Absent from the Senate Democrats’ tax bill is the full elimination of the tax on Social Security income. Senate Republicans have been clear that we strongly support ending this burdensome tax, and this session, we have more than enough money to do just that. If a clean repeal of this tax would have been brought up, all 33 Republican senators would have voted yes. Instead, Democrats broke their campaign promise and tied the elimination of the Social Security tax to more tax increases for Minnesotans.
Instead of providing financial relief to Minnesota retirees, Democrats prioritized their extreme spending habits. When the Democrat tax agreement comes back from conference committee, I suspect it will do even less to support Minnesotans.
Additionally, the Democrats’ Housing budget agreement was recently approved by the Senate and will now go to the governor for his signature. This agreement spends more than $1 billion on a variety of feel-good housing programs, but it fails to address the root causes of the current housing crisis. The bill, which spends more than eight times the previous housing budget, does little to tackle the shortage of 95,000 available housing units and does nothing to reduce the burdensome regulations driving up prices.
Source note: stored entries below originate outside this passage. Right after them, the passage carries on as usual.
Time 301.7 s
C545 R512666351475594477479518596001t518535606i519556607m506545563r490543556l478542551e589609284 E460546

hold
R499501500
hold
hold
Specifically, this legislation includes a $745 million metro sales tax increase on Minnesotans – part of the nearly $10 billion in tax hikes proposed by Democrats this year. This is another reminder that even with a historic budget, Democrats still want to tax Minnesotans even more.
In addition to the massive tax increase, the Democrat housing agreement spends $92 million to create a new rental assistance program in the vein of the troubled and controversial RentHelpMN program. RentHelpMN was recently the subject of an audit, which found rampant fraud, abuse, and mismanagement. When something doesn’t work, Minnesota Democrats double down. We should be good stewards of taxpayer dollars, not funneling millions more into programs with waste and mismanagement.
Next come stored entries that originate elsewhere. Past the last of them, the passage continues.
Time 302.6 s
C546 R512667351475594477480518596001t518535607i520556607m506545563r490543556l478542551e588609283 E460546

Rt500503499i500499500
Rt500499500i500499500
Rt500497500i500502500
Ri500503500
Senate Democrats also forced through legislation that takes a controversial approach to paid family and medical leave. This legislation creates a massive new government entity to manage this program, requiring hundreds of new employees. Under this proposal, every worker and employer will face a tax hike that is expected to be at least $1.5 billion for the first year of the program, with increasing costs every year afterward.
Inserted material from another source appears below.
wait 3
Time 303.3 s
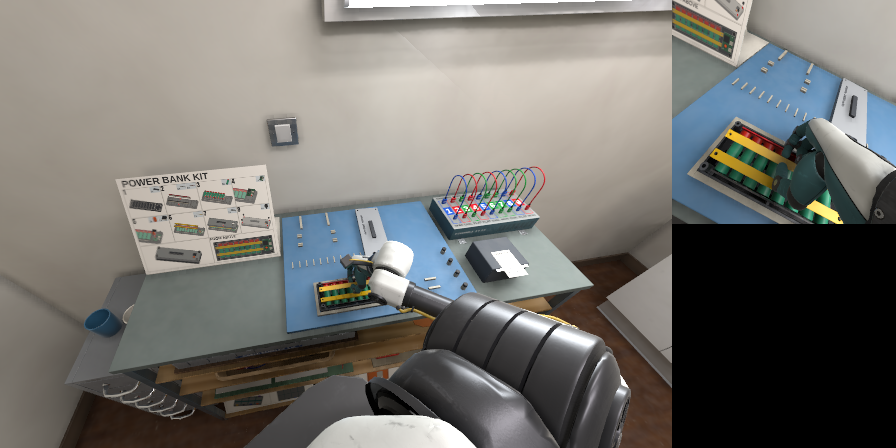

I strongly support expanding Minnesotans’ access to paid family and medical leave. However, more government bureaucracy, at the expense of hard-working Minnesota taxpayers, is absolutely the wrong approach. Minnesota workers and businesses should have the flexibility to tailor this benefit to their unique needs. My Republican colleagues and I advocated for a private market approach that would not create more bureaucracy, raise taxes, or force inequitable mandates on employers. Democrats, however, would not move off their one-size-fits-all approach to paid family and medical leave.
In short, we have a massive surplus, but it is not enough to support Democrats’ extreme spending habits. To make up for the shortfall, they’re raising taxes and refusing to return taxpayer money to the people. It is disappointing to see.